Closed Bug 55264 Opened 24 years ago Closed 23 years ago

[DOCTYPE] Documents with unknown DOCTYPE should be displayed in strict mode

Categories

(Core :: DOM: HTML Parser, defect, P1)

defect

Tracking

()

VERIFIED FIXED
mozilla0.9.5

People

(Reporter: ekrock, Assigned: dbaron)

References

Details

Attachments

(4 files)

Proposal for DOCTYPE handling hived off from bug 42525; see that bug for discussion and background. (I currently have no position on this proposal; I'm opening this bug report so discussion can take place within this report.)
*** This bug has been marked as a duplicate of 55263 ***
Status: NEW → RESOLVED
Closed: 24 years ago
Resolution: --- → DUPLICATE
Oops... I should have read more closely. Sorry. I *thought* I read the titles and they were the same.
Status: RESOLVED → REOPENED
Resolution: DUPLICATE → ---
Reassigned to Rickg/Parser. Nominating for rtm, like bug 42525.
Assignee: clayton → rickg
Status: REOPENED → NEW
Component: Layout → Parser
Keywords: rtm
OS: Windows NT → All
Hardware: PC → All
Are there any existing, currently "unknown" doctypes? Are there any real-world documents that use such an existing, currently "unknown" doctype? Or is this a pure forward compatibility issue?
This is a forward compatibility issue in the hypothetical cases that W3C publishes HTML 4.02 with some minor corrections or that ISO comes up with a yet unknown doctype. As for existing "unknown" doctypes, one such doctype is the DTD Metrius Presentational doctype declaration used at Motorola's site for example. It is debatable, what an HTML browser should do with such a doctype.
How common is it for page authors or page editing software to accidentally introduce a typo in the DOCTYPE when editing markup? If it's common, we could create a real problem for product usability by applying strict layout to every page on the web with a corrupted DOCTYPE statement. Another concern: have we looked at the DOCTYPE produced by every known authoring tool? We already know that Netscape Composer output an invalid DOCTYPE and had to build in awareness of that; I'm concerned about the risk that we may overlook bad DOCTYPEs output by other tools. Finally, could someone use a spider to scan the web and generate a list of every unique DOCTYPE it found for HTML? *That* would be the way to make sure we weren't going to cause a lot of problems with this. Marking qawanted for this.
Keywords: qawanted
Marking [DOCTYPE] for easy searching.
Summary: Documents with unknown DOCTYPE should be displayed in strict mode → [DOCTYPE] Documents with unknown DOCTYPE should be displayed in strict mode
[rtm-]. The proposal may well have been meritorious, but unfortunately, no one inside or outside of Netscape was able to do sufficient analysis of the potential of this bug to cause regressions in time for us to commit this and implement and accept a patch in time for RTM. Marking Future.

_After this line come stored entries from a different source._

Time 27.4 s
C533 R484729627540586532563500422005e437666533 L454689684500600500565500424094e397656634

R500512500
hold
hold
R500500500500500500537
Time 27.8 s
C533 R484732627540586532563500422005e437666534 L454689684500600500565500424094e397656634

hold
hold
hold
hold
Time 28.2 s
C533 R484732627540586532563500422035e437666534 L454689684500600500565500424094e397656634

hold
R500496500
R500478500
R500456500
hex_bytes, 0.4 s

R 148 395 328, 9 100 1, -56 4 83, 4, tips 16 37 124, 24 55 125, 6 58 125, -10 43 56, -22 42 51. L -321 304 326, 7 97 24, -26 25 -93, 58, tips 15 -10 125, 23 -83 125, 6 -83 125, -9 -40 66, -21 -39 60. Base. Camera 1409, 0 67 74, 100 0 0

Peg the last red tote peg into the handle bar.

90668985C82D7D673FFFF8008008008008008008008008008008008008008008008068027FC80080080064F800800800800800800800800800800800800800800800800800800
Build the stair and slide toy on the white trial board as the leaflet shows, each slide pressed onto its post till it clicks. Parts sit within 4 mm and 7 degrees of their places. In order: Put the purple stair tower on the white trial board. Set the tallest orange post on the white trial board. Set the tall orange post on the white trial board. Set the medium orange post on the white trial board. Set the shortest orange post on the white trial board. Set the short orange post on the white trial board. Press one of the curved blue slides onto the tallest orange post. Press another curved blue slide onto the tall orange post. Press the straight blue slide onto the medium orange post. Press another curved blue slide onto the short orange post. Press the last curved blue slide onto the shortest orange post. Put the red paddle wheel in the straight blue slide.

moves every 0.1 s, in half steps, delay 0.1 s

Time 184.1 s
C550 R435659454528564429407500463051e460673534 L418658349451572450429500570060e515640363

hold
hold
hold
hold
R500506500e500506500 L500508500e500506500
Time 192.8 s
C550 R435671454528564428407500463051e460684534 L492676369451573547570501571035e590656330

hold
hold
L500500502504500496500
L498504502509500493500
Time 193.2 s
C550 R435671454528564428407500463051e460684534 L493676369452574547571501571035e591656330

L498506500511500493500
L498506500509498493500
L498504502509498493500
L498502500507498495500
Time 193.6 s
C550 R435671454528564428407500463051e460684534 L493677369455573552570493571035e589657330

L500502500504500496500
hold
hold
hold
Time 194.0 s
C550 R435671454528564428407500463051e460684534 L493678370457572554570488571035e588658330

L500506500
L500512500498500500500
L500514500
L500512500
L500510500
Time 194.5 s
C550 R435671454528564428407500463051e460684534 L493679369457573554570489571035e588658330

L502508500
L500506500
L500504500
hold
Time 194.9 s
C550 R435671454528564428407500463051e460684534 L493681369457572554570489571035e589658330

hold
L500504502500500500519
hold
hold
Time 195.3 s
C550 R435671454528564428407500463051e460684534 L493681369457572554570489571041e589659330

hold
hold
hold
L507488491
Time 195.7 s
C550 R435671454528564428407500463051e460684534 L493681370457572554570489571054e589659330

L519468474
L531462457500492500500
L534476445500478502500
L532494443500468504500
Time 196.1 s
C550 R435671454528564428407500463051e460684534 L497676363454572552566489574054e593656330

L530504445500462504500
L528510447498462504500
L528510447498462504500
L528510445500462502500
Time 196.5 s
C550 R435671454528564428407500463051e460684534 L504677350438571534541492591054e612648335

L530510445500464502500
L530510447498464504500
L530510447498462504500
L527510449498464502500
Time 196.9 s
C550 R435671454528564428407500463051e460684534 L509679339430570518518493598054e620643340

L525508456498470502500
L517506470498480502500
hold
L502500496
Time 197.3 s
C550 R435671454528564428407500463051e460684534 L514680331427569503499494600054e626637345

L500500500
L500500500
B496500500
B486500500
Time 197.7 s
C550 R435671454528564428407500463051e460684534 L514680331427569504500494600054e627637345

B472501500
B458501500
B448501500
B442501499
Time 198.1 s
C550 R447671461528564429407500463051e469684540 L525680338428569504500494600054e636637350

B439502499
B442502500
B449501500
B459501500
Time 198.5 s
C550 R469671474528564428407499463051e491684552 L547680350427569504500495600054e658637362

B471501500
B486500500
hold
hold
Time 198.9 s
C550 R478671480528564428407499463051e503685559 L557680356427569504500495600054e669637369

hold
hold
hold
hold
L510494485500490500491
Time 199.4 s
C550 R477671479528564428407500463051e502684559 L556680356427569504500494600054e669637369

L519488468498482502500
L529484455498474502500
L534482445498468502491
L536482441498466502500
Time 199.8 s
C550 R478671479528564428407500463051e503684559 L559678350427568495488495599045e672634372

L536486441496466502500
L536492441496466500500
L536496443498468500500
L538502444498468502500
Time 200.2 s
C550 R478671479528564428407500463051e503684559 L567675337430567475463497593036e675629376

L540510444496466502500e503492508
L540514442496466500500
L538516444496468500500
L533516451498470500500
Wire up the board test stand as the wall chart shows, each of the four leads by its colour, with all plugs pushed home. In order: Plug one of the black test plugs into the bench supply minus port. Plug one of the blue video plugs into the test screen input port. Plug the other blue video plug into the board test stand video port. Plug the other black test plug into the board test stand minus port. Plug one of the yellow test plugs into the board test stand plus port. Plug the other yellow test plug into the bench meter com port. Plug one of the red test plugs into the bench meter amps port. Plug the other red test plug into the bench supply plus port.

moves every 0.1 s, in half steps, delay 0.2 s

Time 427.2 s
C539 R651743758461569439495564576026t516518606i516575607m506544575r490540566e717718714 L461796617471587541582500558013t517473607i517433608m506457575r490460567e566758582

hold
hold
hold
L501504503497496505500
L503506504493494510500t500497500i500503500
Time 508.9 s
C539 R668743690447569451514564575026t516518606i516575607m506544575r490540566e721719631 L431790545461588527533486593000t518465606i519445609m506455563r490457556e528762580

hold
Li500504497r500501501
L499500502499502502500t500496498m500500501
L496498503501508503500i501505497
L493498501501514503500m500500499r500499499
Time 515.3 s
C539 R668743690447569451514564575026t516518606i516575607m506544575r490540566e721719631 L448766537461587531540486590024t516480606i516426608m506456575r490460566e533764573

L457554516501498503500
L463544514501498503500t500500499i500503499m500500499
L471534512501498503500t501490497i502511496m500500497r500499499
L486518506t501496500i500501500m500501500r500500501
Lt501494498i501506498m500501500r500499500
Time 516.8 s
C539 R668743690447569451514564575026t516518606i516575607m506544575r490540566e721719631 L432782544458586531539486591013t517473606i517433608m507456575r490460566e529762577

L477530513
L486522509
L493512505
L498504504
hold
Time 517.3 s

Some will argue that if we don't do this for RTM, we can't do it ever, but actually that's not necessarily true. Depending upon the speed of market uptake of Netscape 6, the length of time before the first point release, and further analysis of how many existing web pages actually use unknown DOCTYPEs and would be affected by a change either way, it may still make sense to consider this for the first point release.
Whiteboard: [rtm-]
QA Contact: petersen → janc
I just wrote a perl script that would traverse dmoz.org and identify the DOCTYPEs on each site. My computer isn't in a situation to run this over the whole of dmoz, but I'll attach the script so that if someone wants to run it over a larger subset of the web, they can do so (It should run on any system that can support perl and wget). The results for the first 100 sites (alphabetically by category on dmoz) are as follows: 7 <!DOCTYPE HTML PUBLIC "-//W3C//DTD HTML 4.0 Transitional//EN"> 4 <!doctype html public "-//w3c//dtd html 4.0 transitional//en"> 2 <!DOCTYPE HTML PUBLIC "-//W3C//DTD HTML 4.0 Transitional//EN" "http://www.w3.org/TR/REC-html40/loose.dtd"> 1 <!DOCTYPE HTML PUBLIC "-//W3C//DTD HTML 3.2 Final//EN"> 1 <!DOCTYPE HTML PUBLIC '-//W3C//DTD HTML 3.2//EN'> 1 <!DOCTYPE HTML PUBLIC "-//W3C//DTD HTML 4.01 Transitional//EN" "http://www.w3.org/TR/1999/REC-html401-19991224/loose.dtd"> 85 NO DOCTYPE Since only 15 of these have doctypes at all, this is clearly not a large enough sample, but the script can keep going indefinitely... Suggested tweaks to the script if anyone wants to enhance it: - Some sort of parallelizability (eg run 100 threads, or at least open 100 http connections) - The ability to save its status before terminating and then resume afterwards from the same place - Pick the META GENERATOR tag out of the file if one exists, so that we can identify what popular editors are putting in the doctype - Some kind of crawling from the sites themselves (perhaps to a depth of 2 or 3), rather than only going to the single page linked from dmoz. The current process doesn't even attempt to find the actual frames in a frameset, let alone linked pages. - Although wget knows that the file is text/html, the script doesn't retrieve this information. If dmoz links to a plaintext file that has <!doctype in the middle somewhere, you'll get a potentially very strange result... If I get a chance to address any of these issues, I'll post updated versions of the script in this bug. In the meantime, if anyone else wants to work on it (or just to run it for a larger number of sites), go for it. (attachment to follow...)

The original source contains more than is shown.